Computerized scorekeeping can send relaxation of bowling right down gutter

December 28, 1993|By Chris Zang | Chris Zang,Staff Writer

The computer age has finally gone too far.

Sure, I could handle it when a computer voice called to tell me my catalog order had arrived. It was OK when the money machine started processing my bank transactions.

I was even tolerant enough to compete in the touch-tone Olympics -- punch in your account number, your Social Security number, your oldest child's birthday divided by three and the first 78 digits of your driver's license number -- to check the balance of my mortgage.

But on a recent Saturday, my computer patience finally logged off -- at, of all places, a bowling alley.

tTC Yes, that mecca of relaxation, where you don't even have to bring a ball, shoes -- or even one of those snazzy patch-filled shirts -- to have a good time.

But now, thanks to "advances" in the industry, you do need to bring your computer knowledge, for keeping score in the vast majority of tenpin centers in the metropolitan area is handled electronically.

Or at least it is supposed to be.

This new fact of bowling life I learned on a rare day off -- I thought I left the computer at the office -- when my 10-year-old son, Kris, joined me for a "relaxing" game.

We began by punching in our names on the computer at our lane.

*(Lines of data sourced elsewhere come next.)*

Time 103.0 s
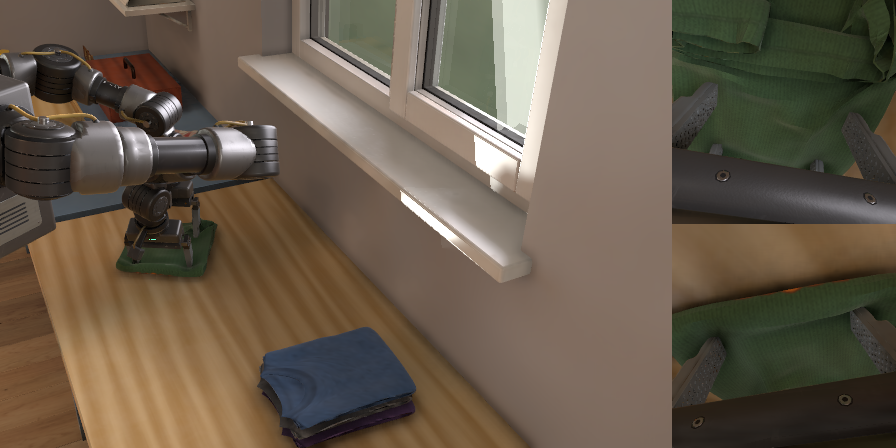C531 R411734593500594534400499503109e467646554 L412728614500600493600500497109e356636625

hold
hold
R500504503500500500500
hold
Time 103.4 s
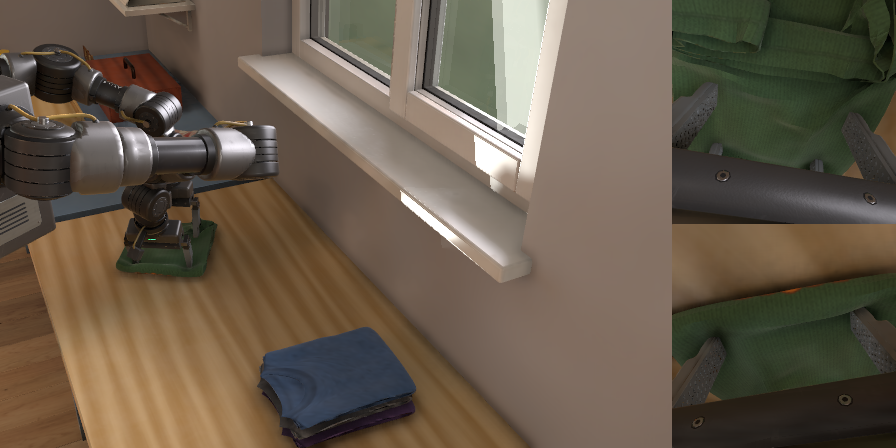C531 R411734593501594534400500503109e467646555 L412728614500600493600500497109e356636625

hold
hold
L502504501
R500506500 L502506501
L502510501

After winding up with four names on our screen, then one, then two, we thought we were set.

Kris, who bowls maybe twice a year, rolled his first ball and got seven pins -- and a big smile. Even a gutter ball on the second couldn't wipe away that smile.

But the computer did.

Because I didn't properly lock in the second name, it didn't compute his first frame. So we took it over. And he got a zero. And I got a look that I hadn't seen since, well, since we were at the video arcade and I ran out of quarters.

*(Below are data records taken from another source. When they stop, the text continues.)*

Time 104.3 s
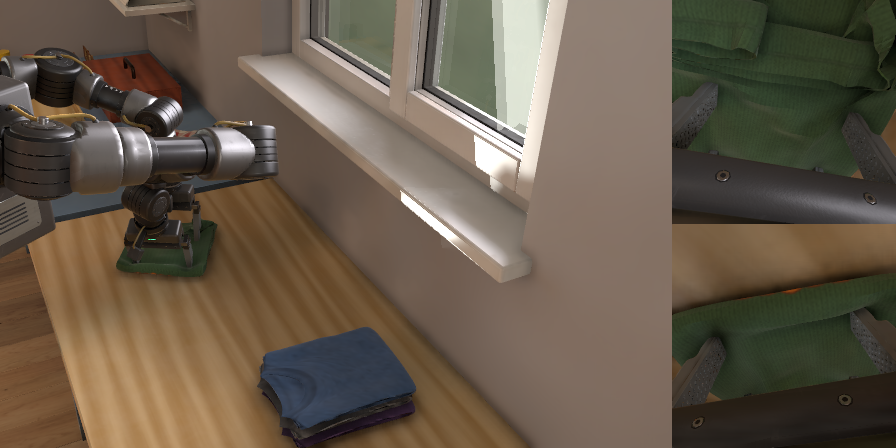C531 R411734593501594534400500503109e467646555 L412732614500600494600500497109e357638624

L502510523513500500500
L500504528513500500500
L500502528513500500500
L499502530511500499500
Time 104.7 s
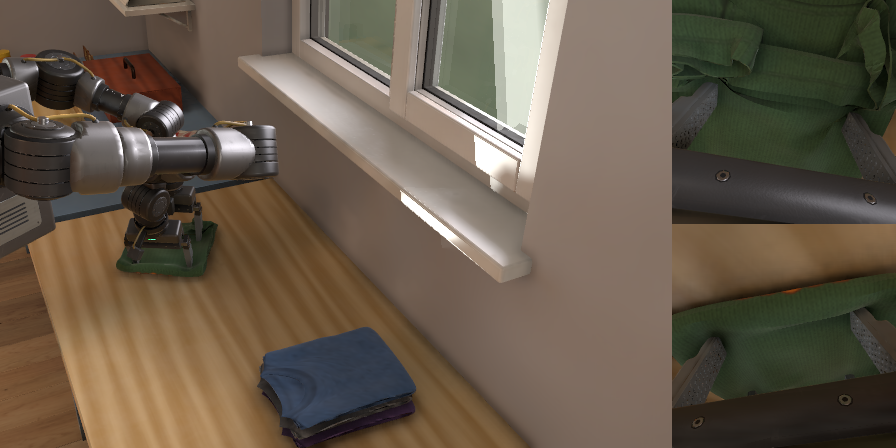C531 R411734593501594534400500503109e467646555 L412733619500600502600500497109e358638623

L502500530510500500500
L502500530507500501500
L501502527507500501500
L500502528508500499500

I decided to give him credit for the original seven. It only took

around 5 minutes and tapping on a few dozen keys, but I got it done.

Half an hour, half a frame. Kind of like watching Mitch Williams in the World Series.

Anyway, it was time for Dad's debut. And I got . . . a strike. (Really. I wouldn't lie. I used to teach college journalism students that truth is our ultimate goal.)

In fact, I got a second strike, according to the computer anyway. After Kris had rolled five balls or so in the second frame with none registering on our state-of-the-art scorecard, he hit the re-set button. The machine swept the lane clear of pins and I had a second "X" next to my name without even throwing a ball.

Kris then got back up and bowled. . . . and bowled . . . and bowled.

After maybe eight balls, none of which hit much of anything or were recorded on our favorite computer, Dad trooped up to the front desk.

"Our computer score isn't working," I said with only a tinge of annoyance.

"Well, maybe your son isn't throwing the ball hard enough. Is he using a 6-pound ball?"

"No, bozo, er, sir, he's using an 8-pounder," I said, annoyed that bowling -- something I loved even as a tot throwing the ball between my legs -- now suddenly was off-limits to someone who couldn't throw a big-enough ball at a fast-enough speed. "Is there anything you can do to make this wonderful computer work?"

He looked down at his table and started punching buttons on -- you guessed it -- a computer. After a few dozen taps that would make any data processor proud, he pronounced the lane ready for action.

So Kris bowled . . . and bowled . . . and bowled, with the same unrecorded result.

Dad then had the brilliant idea to go up and ask for a scoresheet.

"Oh, we haven't had those around here for months," the manager said, giving me a look as if I had asked for two rocks to rub together rather than a match to light the cigarette dangling from his lips.

Undeterred, I found one of those lovely "please join a league" fliers that are so predominant at bowling centers. (Does Fair Lanes own stock in Weyerhauser or what?) It had a plain back. We would draw up our own scoresheet. And I would add up our own scores, much the way I strengthened my math skills as a kid. (Let's see, seven with a spare is 17 plus five is 22 . . . .)

There was one problem: "No, we don't have any pencils either."

So Kris bowled . . . and bowled . . . and bowled, still in the third frame. His efforts paid off with a ball down the middle that netted him seven pins, and actually computed on the scoreboard. But there was dead wood, so we hit what we thought was the dead wood button, which wiped out all the pins . . . and gave Dad a third strike for the one ball he had rolled thus far.

Kris shrugged, I seethed, and we came to a joint decision:


As we dropped off our shoes, the man at the desk said: "What, giving up so easy?"

Sorry. For me, there's only one challenge to bowling.

And it has nothing to do with a damn computer.